Thermal unfolding experiments were performed in the far-UV region on a J-810 spectropolarimeter (JASCO Corp., Tokyo, Japan) equipped with a Peltier system for temperature control. Measurements were performed in 20 mM Tris–HCl pH 7.4 using a 0.2 mg/mL protein concentration. The temperature ramp measurements were recorded from 20 to 95 °C (temperature slope 60 °C/h) in a 0.1 cm path length cuvette and monitored at a 218 nm wavelength. The Tm values were calculated as the first-derivative minimum of the traces. Curves and Tm values are an average of at least three measurements from at least two independent refolding assays per pMHC. Spectra were analyzed using GraphPad Prism 5 (La Jolla, USA).

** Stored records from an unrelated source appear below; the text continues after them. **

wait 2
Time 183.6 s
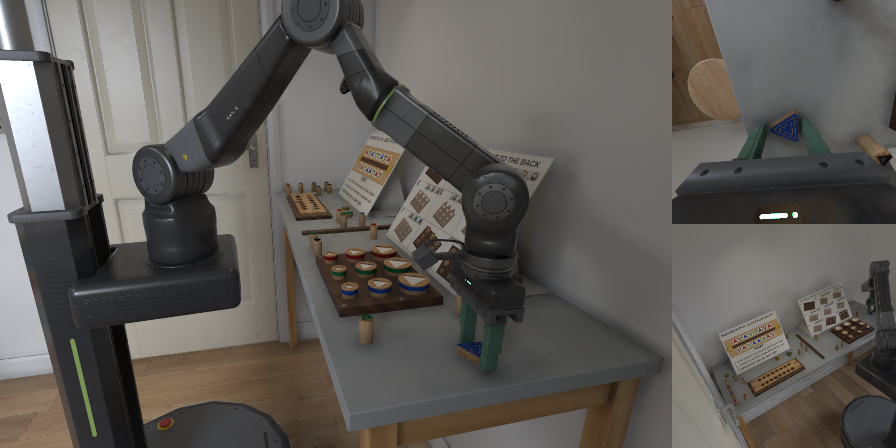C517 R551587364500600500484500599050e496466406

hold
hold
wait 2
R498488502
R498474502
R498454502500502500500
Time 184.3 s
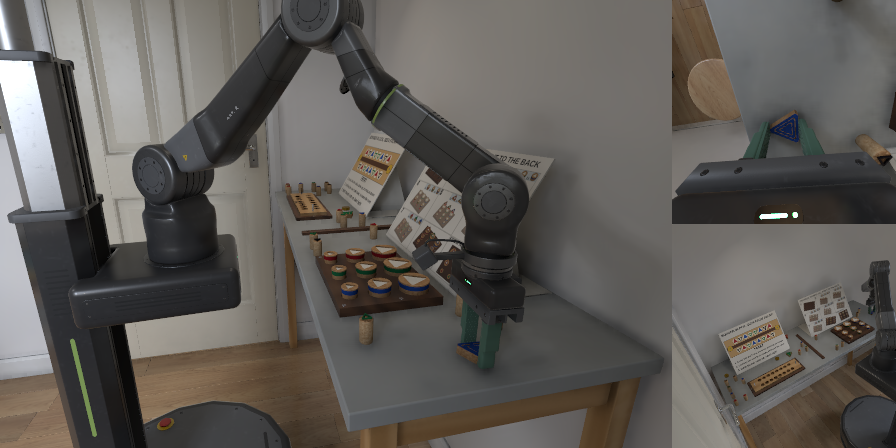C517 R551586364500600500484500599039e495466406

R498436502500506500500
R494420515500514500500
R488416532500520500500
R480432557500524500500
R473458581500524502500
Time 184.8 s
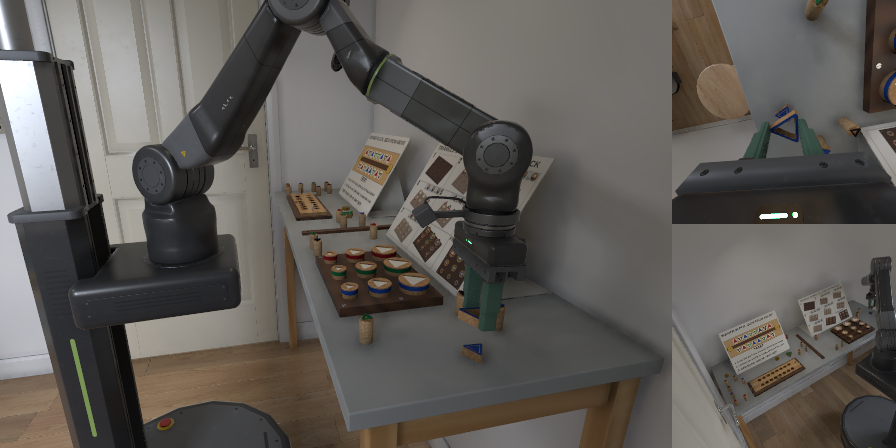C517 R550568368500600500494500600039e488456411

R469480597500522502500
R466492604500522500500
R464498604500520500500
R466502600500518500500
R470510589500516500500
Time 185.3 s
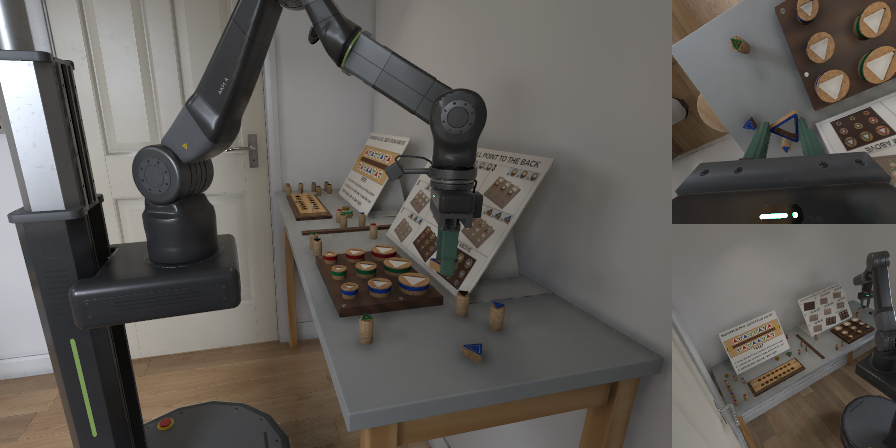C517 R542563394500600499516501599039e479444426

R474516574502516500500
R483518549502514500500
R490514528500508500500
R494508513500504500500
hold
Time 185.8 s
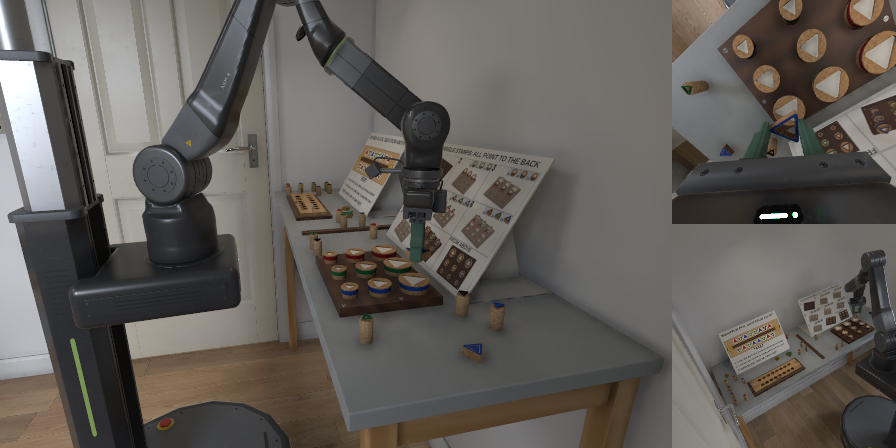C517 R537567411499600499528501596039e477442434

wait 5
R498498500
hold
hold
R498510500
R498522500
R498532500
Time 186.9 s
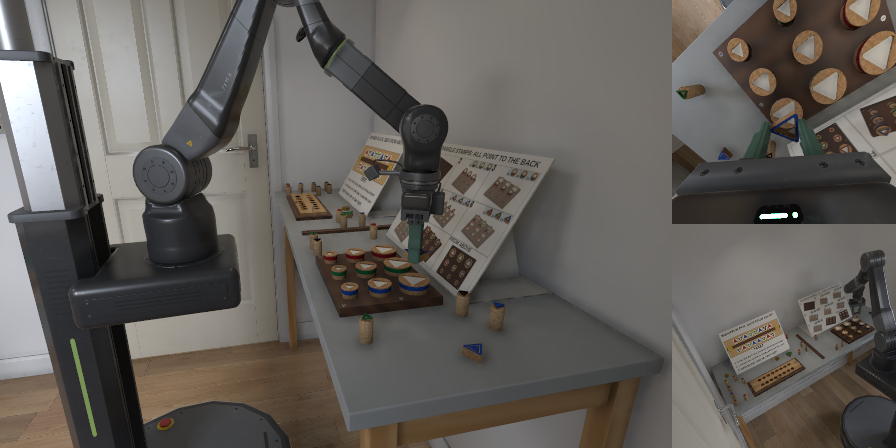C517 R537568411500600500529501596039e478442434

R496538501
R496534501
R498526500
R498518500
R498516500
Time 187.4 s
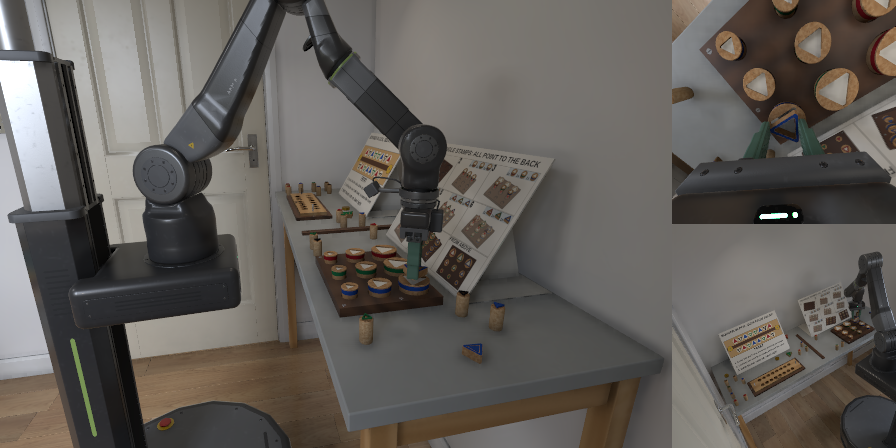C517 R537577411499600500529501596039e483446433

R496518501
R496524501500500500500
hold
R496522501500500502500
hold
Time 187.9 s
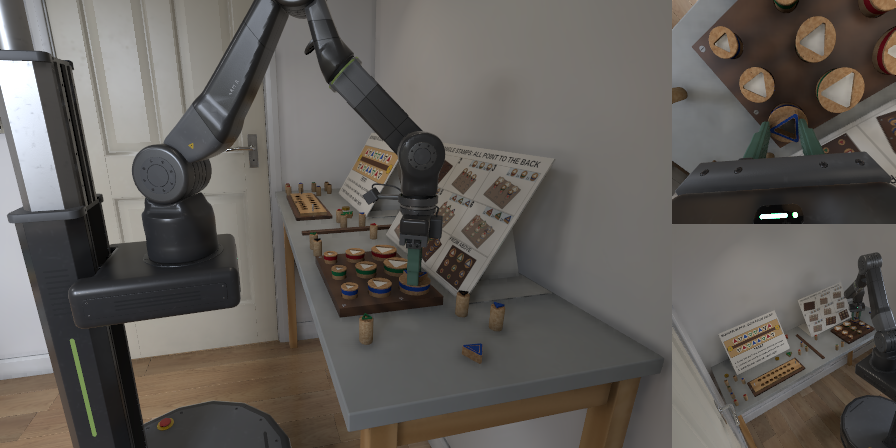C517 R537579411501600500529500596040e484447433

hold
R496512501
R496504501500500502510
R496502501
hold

Crystallization of H-2Db/F6f and H-2Db/V3P_F6f

Crystallization experiments were performed at 293 K using the sitting drop vapor diffusion method by mixing an equal amount of 7 mg/mL of each pMHC complex in 20 mM Tris–HCl pH 7.4 and reservoir solution. Best diffracting crystals were obtained under the conditions of 1.7 M ammonium sulfate, 100 mM Tris–HCl, and pH 8.3. Crystals were cryoprotected with 20% glycerol and flash-frozen in liquid nitrogen. X-ray diffraction data were collected at the beam line XRD-2 at Elettra (Trieste, Italy).

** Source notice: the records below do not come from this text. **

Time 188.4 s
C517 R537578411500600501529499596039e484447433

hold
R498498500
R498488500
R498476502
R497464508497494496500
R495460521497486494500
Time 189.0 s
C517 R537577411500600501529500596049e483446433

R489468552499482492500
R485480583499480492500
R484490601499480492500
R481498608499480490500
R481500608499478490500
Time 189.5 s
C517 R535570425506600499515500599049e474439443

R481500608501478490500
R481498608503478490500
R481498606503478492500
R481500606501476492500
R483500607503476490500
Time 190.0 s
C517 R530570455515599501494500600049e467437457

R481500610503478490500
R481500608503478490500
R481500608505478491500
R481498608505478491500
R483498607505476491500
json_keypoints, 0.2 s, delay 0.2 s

Determination of the Crystal Structures of H-2Db/F6f and H-2Db/V3P_F6f

Crystals of H-2Db/F6f and H-2Db/V3P_F6f diffracted to 2.6 and 2.4 Å, respectively. Both crystals belong to the space groups C21. Data collection statistics are presented in Table . Diffraction data were processed using Staraniso,[76] and intensities were merged with AIMLESS. The crystal structures of H-2Db/F6f and H-2Db/V3P_F6f were determined by molecular replacement using PhaserMR and the previously determined crystal structure of H-2Db/gp33 (PDB 1S7U)[35] and H-2Db/V3P (PDB 4NSK)[25] as search models, respectively. In both cases, two pMHCs were present in the asymmetric unit. The molecular models were preliminary subjected to a rigid-body refinement, followed by a restrained refinement using phenix.phaser.[77] Manual model building was thereafter carried out using COOT.[78]

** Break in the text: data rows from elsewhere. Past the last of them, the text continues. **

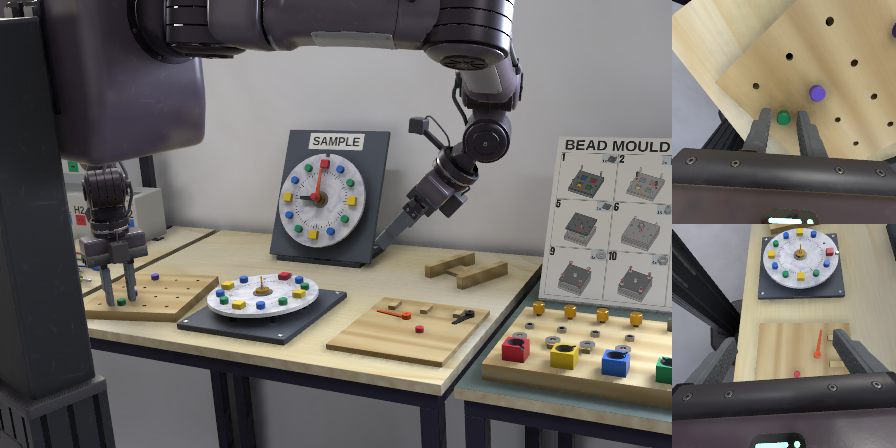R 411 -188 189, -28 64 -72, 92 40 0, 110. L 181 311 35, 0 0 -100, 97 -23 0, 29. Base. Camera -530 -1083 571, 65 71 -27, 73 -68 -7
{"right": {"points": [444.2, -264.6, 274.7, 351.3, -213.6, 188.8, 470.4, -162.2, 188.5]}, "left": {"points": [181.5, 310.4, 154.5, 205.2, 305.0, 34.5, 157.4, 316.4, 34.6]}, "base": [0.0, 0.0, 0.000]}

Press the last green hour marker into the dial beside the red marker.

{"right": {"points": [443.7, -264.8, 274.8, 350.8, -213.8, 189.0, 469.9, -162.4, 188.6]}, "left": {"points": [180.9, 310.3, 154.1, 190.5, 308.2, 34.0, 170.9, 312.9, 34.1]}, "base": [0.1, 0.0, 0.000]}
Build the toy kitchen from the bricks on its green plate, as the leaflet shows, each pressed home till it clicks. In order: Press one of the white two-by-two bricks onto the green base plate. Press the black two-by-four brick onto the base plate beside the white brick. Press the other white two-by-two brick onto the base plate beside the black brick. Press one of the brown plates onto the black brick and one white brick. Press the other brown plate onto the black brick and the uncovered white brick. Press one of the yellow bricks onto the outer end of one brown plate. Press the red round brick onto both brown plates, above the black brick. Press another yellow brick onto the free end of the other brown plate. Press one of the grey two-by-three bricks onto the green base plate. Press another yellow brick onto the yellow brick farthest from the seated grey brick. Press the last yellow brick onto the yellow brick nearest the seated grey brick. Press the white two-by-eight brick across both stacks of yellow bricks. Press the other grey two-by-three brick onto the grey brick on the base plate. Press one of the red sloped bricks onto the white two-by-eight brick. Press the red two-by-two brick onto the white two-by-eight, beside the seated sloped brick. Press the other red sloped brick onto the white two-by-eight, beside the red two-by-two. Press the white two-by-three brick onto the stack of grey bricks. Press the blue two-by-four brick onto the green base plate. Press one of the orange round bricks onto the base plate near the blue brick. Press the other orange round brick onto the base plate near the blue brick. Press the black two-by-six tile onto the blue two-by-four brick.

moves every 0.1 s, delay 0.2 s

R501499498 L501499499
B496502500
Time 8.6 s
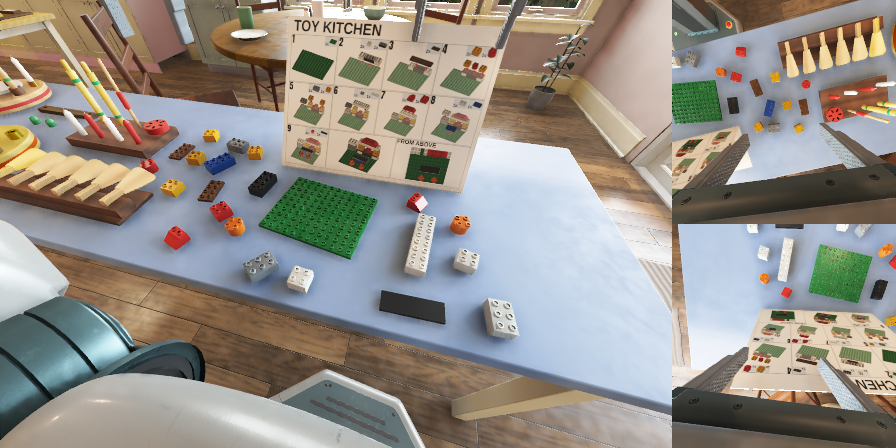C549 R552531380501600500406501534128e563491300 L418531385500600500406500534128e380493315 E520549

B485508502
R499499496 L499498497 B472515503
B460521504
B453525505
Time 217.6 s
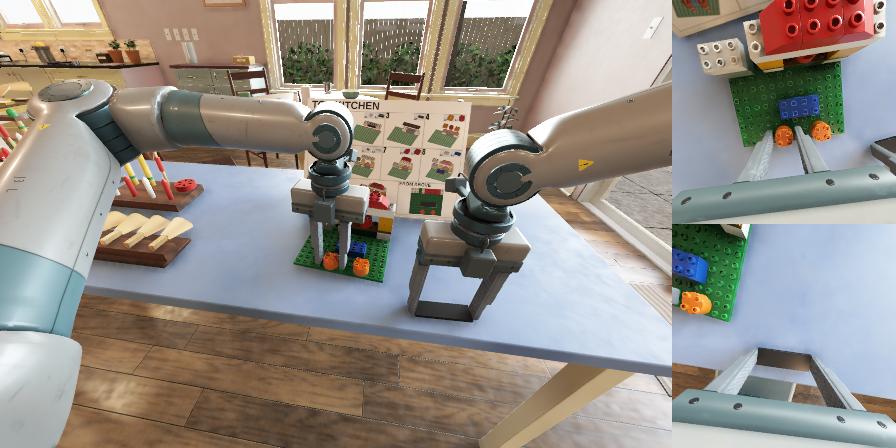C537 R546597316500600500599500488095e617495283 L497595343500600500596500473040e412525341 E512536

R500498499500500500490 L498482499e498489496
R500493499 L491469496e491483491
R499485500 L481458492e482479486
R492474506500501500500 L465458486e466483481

SPR Binding Affinity Analysis

All measurements were performed on a BIAcore 2000 (GE Healthcare, USA) at 25 °C. Soluble TCR P14 (20 μg/mL) was non-covalently coupled to the anti-Cβ antibody H57-597. 8000 RUs of H57-957 were coupled to a CM5-chip, resulting in 3000 RUs immobilized P14. A control surface without antibody was used as reference. Concentration series of pMHCs were injected over the chip. The surface was regenerated with 40 μL 0.1 M Glycine-HCl, 500 mM NaCl, and pH 2.5. Unspecific binding was corrected for by subtracting responses from reference flow cells. Data were analyzed with BIAevaluation 2000 (BIAcore AB, Uppsala, Sweden). KD values were obtained from steady-state fitting of equilibrium binding curves from at least two independent measurements.